Evidence selection posed another challenge, with low precision and recall observed in selecting relevant evidence from retrieved passages. The analysis showed that LLMs frequently incorporated irrelevant content, indicating a poor discernment capability in distinguishing useful information from misleading content.

Figure 3: Analysis of citation types and evidence selection performance, highlighting discrepancies between retrieved and self-generated references.

Response Generation

The efficiency of RAG in improving the factual accuracy and completeness of model responses was scrutinized, showing that these models often underperformed when compared to non-RAG models.

Figure 4: Factuality and completeness analysis of responses, showing consistently lower performance for RAG models.

The research demonstrated that the reliance on irrelevant passages significantly impacted the factuality and completeness of responses, with factuality dropping by up to 6% in some model configurations.

Enhanced RAG Pipeline

To address the challenges identified, the study proposed enhancements to the RAG pipeline, including query reformulation and evidence filtering. These modifications aim to refine retrieval accuracy and effectively filter out irrelevant evidence, thus improving the generation stage's quality.

Figure 5: Enhanced RAG pipeline introducing query reformulation and evidence filtering.

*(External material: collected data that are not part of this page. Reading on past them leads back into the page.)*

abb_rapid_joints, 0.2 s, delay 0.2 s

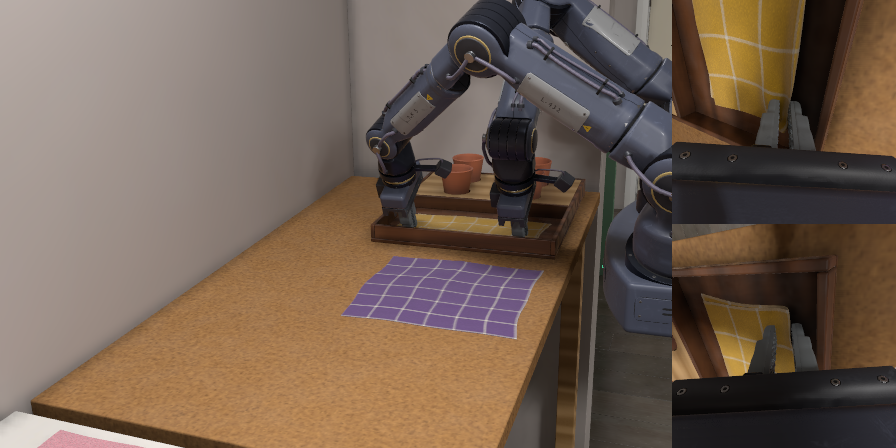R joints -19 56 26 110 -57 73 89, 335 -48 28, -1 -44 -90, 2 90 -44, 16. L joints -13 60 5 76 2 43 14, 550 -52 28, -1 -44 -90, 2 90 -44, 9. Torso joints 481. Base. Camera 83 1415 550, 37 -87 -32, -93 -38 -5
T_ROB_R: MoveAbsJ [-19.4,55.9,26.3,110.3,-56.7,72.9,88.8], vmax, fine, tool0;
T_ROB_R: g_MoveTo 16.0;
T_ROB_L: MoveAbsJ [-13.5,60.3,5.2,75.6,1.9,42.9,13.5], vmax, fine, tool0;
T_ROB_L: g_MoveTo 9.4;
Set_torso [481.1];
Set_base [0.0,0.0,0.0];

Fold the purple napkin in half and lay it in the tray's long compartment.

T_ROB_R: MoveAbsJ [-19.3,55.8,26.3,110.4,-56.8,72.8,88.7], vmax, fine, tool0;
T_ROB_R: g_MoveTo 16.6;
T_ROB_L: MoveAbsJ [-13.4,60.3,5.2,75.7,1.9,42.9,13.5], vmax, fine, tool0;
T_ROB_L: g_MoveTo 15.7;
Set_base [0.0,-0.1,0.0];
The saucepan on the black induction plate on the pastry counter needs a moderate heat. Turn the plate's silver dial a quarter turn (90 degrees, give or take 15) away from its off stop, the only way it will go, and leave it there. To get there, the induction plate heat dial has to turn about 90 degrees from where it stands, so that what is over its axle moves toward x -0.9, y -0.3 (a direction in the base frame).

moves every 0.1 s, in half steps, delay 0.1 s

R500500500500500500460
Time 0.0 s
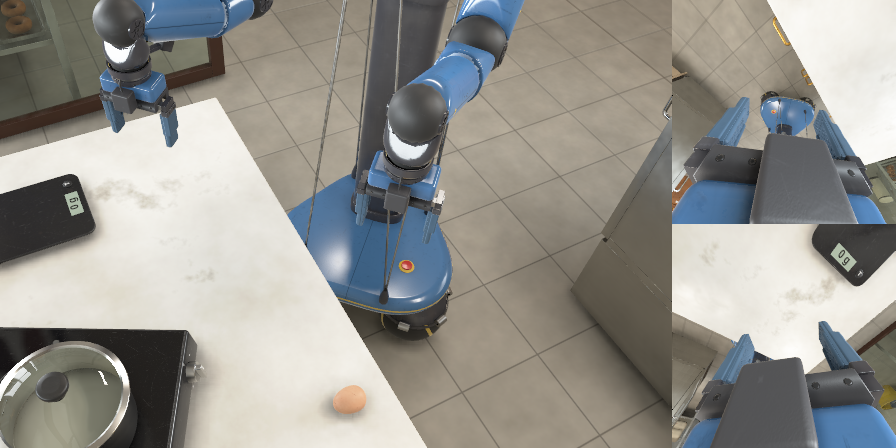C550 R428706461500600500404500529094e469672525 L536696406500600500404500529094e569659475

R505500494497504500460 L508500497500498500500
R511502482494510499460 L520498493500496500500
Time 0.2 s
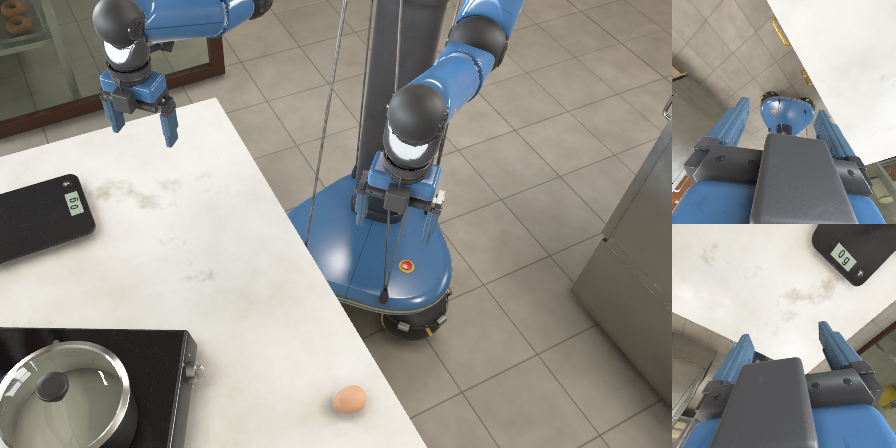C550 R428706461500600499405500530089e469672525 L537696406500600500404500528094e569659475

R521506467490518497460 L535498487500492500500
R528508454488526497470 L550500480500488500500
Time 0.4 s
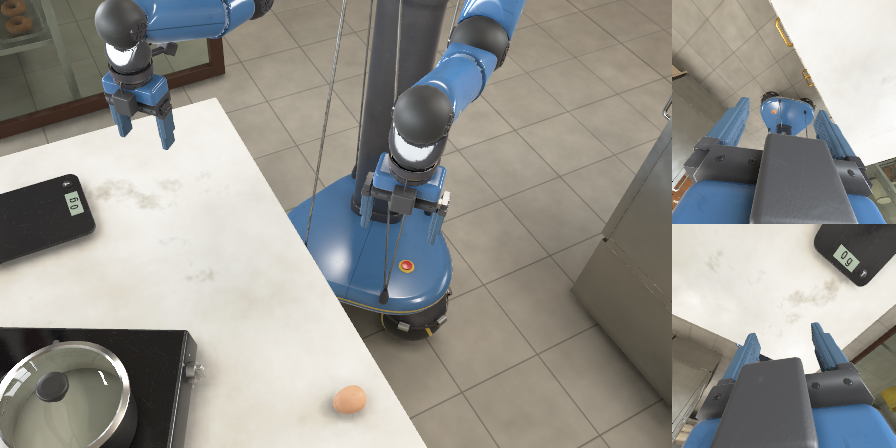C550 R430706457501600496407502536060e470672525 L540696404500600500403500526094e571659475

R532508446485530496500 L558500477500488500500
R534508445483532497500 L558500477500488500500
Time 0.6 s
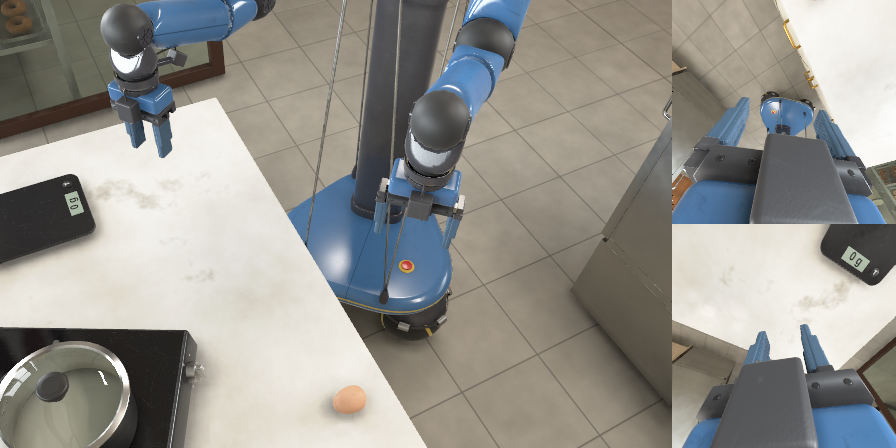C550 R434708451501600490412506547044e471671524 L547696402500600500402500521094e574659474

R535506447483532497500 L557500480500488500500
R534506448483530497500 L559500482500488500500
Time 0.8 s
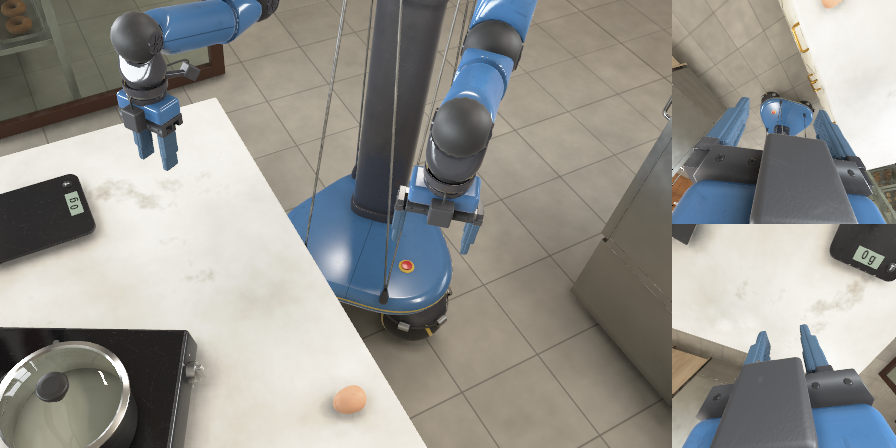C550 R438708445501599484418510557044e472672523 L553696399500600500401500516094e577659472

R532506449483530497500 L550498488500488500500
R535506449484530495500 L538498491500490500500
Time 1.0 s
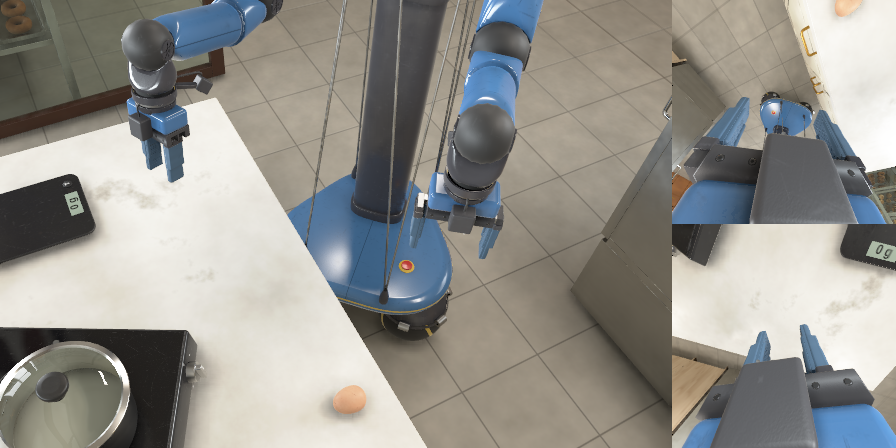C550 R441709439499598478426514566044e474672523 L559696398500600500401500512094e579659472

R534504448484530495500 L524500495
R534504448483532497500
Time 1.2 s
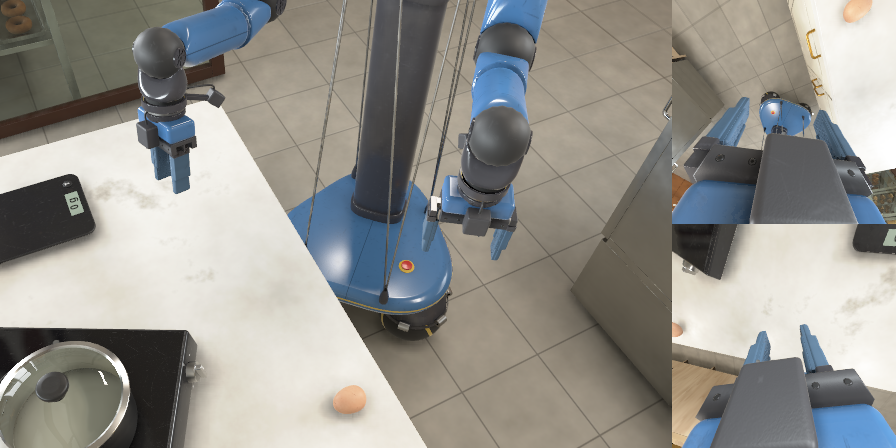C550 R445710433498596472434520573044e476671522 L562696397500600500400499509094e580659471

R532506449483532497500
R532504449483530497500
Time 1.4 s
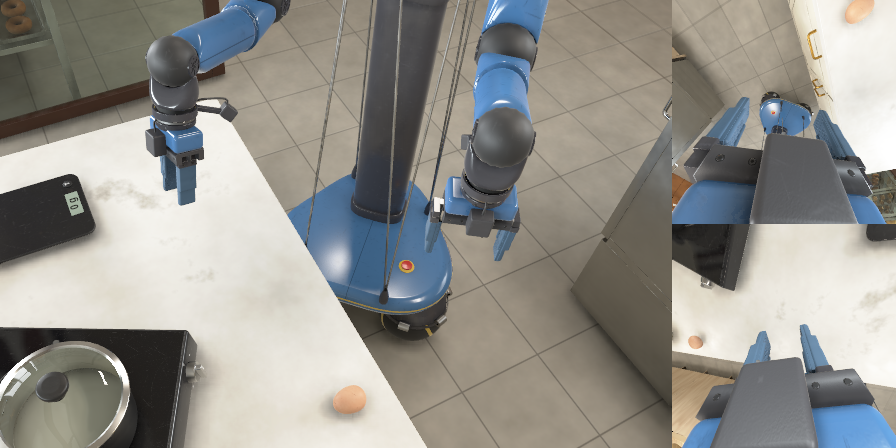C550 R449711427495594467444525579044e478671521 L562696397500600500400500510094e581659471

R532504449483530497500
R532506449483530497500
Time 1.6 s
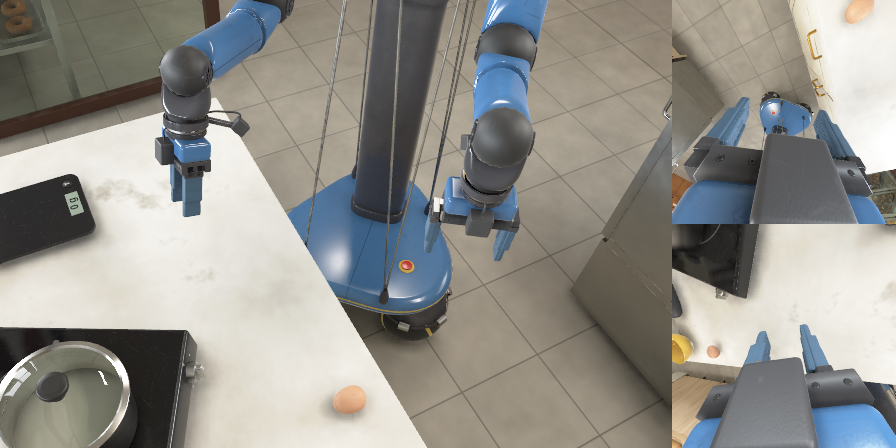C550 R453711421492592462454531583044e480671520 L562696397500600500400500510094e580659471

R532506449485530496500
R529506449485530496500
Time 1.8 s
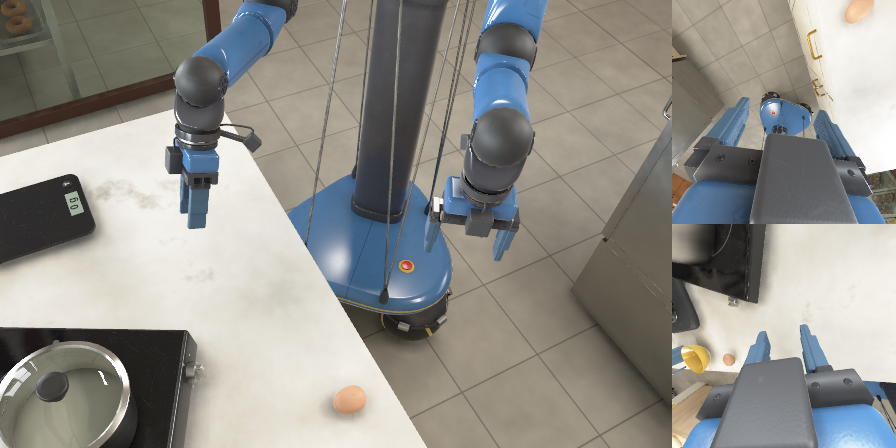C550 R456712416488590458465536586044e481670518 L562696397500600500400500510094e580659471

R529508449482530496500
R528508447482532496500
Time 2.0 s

These enhancements showed notable improvements across various QA datasets, suggesting that targeted strategies could mitigate some inherent limitations of the standard RAG approach.

Conclusion

The comprehensive evaluation of RAG in medical applications demonstrates several critical shortcomings, particularly in retrieval accuracy and evidence selection. Despite its potential, RAG, in its current form, may not consistently enhance the factual accuracy or usefulness of LLMs. The study underscores the importance of a systematic, stage-aware evaluation of RAG pipelines and highlights the potential benefits of incorporating simple yet effective strategies like evidence filtering and query reformulation to bolster existing frameworks. These findings encourage a reconsideration of RAG's application in medicine and call for innovations to improve LLM reliability in clinical settings.